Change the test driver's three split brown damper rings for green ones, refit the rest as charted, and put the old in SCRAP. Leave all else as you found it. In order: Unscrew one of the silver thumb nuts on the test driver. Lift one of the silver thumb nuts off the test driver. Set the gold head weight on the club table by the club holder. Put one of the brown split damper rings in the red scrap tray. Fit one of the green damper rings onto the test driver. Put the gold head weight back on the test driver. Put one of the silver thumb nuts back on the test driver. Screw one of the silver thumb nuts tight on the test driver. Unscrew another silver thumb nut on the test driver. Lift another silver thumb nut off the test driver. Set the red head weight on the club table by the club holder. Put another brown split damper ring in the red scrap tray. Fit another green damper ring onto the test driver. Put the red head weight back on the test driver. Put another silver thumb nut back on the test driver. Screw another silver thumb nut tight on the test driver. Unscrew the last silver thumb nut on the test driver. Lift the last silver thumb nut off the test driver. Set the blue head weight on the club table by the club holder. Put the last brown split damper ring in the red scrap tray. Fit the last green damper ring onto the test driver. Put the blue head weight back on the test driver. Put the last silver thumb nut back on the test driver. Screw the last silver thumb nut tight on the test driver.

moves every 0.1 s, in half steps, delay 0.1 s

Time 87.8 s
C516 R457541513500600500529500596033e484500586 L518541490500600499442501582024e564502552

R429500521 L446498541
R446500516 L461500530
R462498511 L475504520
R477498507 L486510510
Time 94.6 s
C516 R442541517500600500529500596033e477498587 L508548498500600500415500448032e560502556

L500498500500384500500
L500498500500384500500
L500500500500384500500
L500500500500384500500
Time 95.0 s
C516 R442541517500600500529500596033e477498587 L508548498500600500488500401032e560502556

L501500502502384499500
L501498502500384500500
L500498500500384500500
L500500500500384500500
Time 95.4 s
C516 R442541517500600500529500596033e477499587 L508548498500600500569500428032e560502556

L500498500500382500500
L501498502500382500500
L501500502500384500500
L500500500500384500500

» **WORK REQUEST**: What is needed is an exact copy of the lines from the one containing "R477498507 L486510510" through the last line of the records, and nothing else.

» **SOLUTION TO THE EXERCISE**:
R477498507 L486510510
Time 94.6 s
C516 R442541517500600500529500596033e477498587 L508548498500600500415500448032e560502556

L500498500500384500500
L500498500500384500500
L500500500500384500500
L500500500500384500500
Time 95.0 s
C516 R442541517500600500529500596033e477498587 L508548498500600500488500401032e560502556

L501500502502384499500
L501498502500384500500
L500498500500384500500
L500500500500384500500
Time 95.4 s
C516 R442541517500600500529500596033e477499587 L508548498500600500569500428032e560502556

L500498500500382500500
L501498502500382500500
L501500502500384500500
L500500500500384500500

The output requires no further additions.